Of the amounts of disallowance of itemized deductions and rental expenses that still remain in issue, after concessions by each party and in effect an audit of petitioner's return during trial, we hold for respondent as to all items except the $11 auto license fee on his truck on the grounds that petitioner failed to substantiate that the claimed amounts were both paid and not deducted elsewhere on his return. Petitioner deducted the $11 registration fee which he paid for each of his two automobiles and on his truck as ‘Taxes * * * Other.’ The $33 of this item, which is still in dispute, consists of these three $11 amounts. Petitioner also deducted the $11 paid for his truck license as part of his rental expense deduction for ‘License’ of $62. The $45 of this item still in dispute includes the $11 paid by petitioner for his truck license. An automobile registration fee not related to value of the automobile is not a tax within the definition of section 1.164—3(c)(1)—(3), Income Tax Regs. A flat charge for all vehicles does not meet the requirement of the regulations for an ad valorem tax. For that reason, clearly the $11 paid for the license fee for each of the two cars is not deductible. However, the record reasonably shows that the truck was used only for business purposes by petitioner in connection with his rental business.
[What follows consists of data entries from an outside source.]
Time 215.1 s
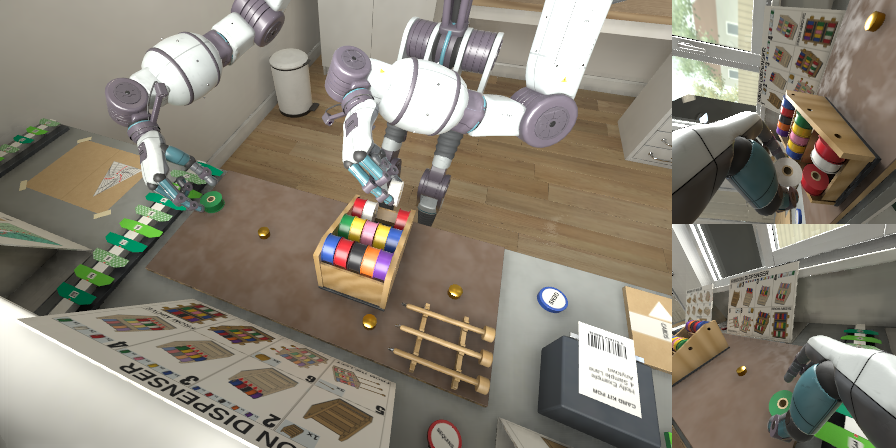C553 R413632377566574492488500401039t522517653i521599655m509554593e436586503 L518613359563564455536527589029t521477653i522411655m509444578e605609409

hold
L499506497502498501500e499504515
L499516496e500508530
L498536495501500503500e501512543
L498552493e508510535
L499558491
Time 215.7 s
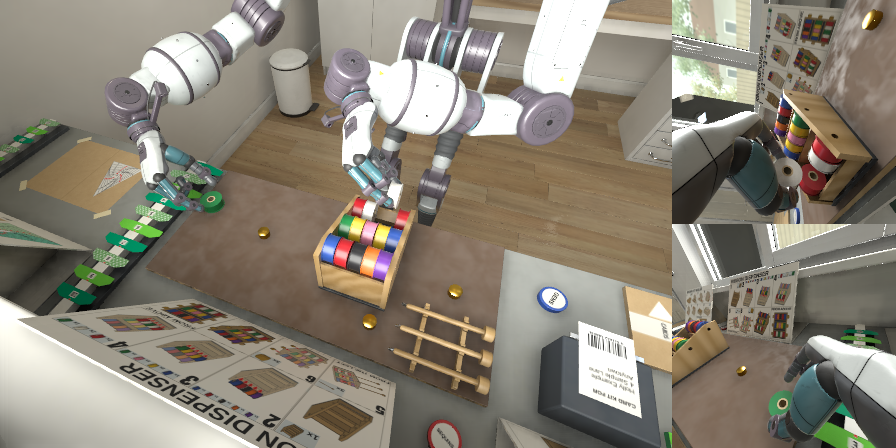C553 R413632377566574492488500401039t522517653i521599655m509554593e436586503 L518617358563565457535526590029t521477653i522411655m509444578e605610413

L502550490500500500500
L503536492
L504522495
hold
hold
Therefore, in our view, any payment in connection with the truck would be properly deductible as a business expense. The $11 registration fee paid for the truck is deductible by petitioner not as a tax but as a cost of his rental business. We, therefore, hold that no amount of the $33 claimed tax deduction still in dispute is proper but that petitioner is entitled to deduct $11 of the $45 claimed to be deductible as ‘License’ as an expense of his rental business.
Decision will be entered under Rule 155.